I have no words of advice. I'm feeling the same way and about to scream! If you find the answer, please share it with me before someone gets hurt (most likely me). You and I should probably stop obsessing over our yard and flowers, for one thing. And does the damn house really need to be that clean all the time (why yes it does, thank you very much). GRRRRRRRRRR Can we spell OCD?

misschris said...

::: hugs ::: for you. Don't be so hard on yourself. We loves ya, babe.

Anonymous said...

i haven't a clue... yesterday i my daughter asked if i could please stop cleaning and play tennis in the garage with them. I thought, i just want to clean the garage so they have more fun playing tennis. But i think they would have rather me play with them instead. Need to stop doing that!

Chickenbells said...

That is a good question. When you find the answer to that, you absolutely must let me in on it. I'm thinking that life, while it has it's moments...is supposed to be mostly fun (please say that's true) But, I'm looking at who's standards I'm trying to hold myself up to...I'm not sure if they're even mine...

Anonymous said...

Hang in there. Finding balance is hard.

Stacy said...

oh, sweets.... Are you SURE you want to give up a day to mess with my scrapbooky disaster? I, too, feel the same way a lot of the time. But you know what? I gave up {most of} the crack {blog reading and writing} and I seriously feel terribly liberated. I know you can't - given it's your work... but is there SOMETHING you can just write the "F" off?

Apple said...

I have been trying to "let stuff go" my entire life, it didn't work until I got on my anti-depressant (then stuff just started to not matter as much anymore). I was happier.

Dana said...

I know what your saying. And, though it wasn't that long ago for me I almost don't remember that feeling anymore. And yet I do. I think a big part of it is the feeling of isolation of having young children. It is isolating because they are your world and all you do is for them. It is hard to carve out time that isn't already consumed by them. Seems I remember you writing about this last summer too. ?? Perhaps the change in the schedules and your daily doings really throws you for a while? Hang in there.

Deb C. said...

Yes, the wonders of medicine. St. John's Wort I'm told has worked wonders for someone I know who has a tendency to YELL ALL THE FREAKIN TIME. So give it a try. If it works, great. If not, then try Dr. Phil's advice where he says "so, how's that workin' for ya"? (If what you're doing is not working, you need to do something different). Ya just gotta laugh sometimes! Do you remember laughing?
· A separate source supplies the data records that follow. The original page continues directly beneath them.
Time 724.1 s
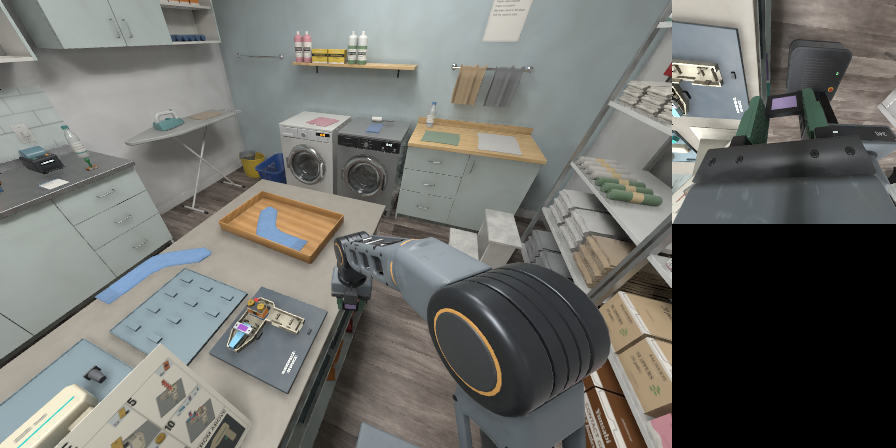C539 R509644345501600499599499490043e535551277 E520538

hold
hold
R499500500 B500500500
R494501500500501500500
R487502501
Reeaaally laughing?

montague said...

oh man, i hear you. love to you.

Sarah and Jack said...

How appropriate that I would read this today, after the world's shittiest morning. :-/

Anonymous said...

I've spent the last year behaving like this and only realized this spring that it was driving me crazy. I decided to let go of stuff and responsibilities. The stuff is hard and easy to let go of and luckily the few responsibilities that I had were sort of easy to. Now figuring out how to enjoy life again is the hard part. Go figure.